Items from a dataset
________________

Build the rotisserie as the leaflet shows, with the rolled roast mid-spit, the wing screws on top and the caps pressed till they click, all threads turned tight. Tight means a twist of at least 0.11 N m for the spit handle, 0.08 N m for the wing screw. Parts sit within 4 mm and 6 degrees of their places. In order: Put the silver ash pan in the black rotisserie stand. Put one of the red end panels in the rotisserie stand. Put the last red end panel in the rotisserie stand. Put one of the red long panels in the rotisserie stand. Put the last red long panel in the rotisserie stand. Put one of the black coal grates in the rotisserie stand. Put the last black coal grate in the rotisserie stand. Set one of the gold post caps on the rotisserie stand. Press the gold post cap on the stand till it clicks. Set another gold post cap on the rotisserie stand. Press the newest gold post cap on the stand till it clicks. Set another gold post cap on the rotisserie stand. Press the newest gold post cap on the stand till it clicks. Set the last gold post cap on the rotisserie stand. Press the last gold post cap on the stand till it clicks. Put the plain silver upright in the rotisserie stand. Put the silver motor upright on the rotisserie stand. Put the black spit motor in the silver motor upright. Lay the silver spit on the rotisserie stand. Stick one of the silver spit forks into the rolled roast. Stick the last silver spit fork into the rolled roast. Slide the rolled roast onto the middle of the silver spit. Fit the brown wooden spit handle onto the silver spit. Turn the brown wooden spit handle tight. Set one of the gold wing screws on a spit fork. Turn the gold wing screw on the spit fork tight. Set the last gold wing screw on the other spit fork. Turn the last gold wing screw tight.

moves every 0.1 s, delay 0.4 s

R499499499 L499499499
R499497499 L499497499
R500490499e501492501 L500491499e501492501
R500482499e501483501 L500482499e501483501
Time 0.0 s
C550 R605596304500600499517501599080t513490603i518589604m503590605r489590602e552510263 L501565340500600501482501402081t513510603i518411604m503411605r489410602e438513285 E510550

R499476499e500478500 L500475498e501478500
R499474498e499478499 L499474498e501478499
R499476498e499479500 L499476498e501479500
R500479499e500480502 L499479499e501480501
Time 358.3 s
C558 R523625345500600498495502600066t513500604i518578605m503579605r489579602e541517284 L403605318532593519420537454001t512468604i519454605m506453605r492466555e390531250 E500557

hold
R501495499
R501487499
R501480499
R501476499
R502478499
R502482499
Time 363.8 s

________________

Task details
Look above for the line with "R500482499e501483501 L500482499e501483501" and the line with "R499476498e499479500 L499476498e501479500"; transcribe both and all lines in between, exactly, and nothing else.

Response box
R500482499e501483501 L500482499e501483501
Time 0.0 s
C550 R605596304500600499517501599080t513490603i518589604m503590605r489590602e552510263 L501565340500600501482501402081t513510603i518411604m503411605r489410602e438513285 E510550

R499476499e500478500 L500475498e501478500
R499474498e499478499 L499474498e501478499
R499476498e499479500 L499476498e501479500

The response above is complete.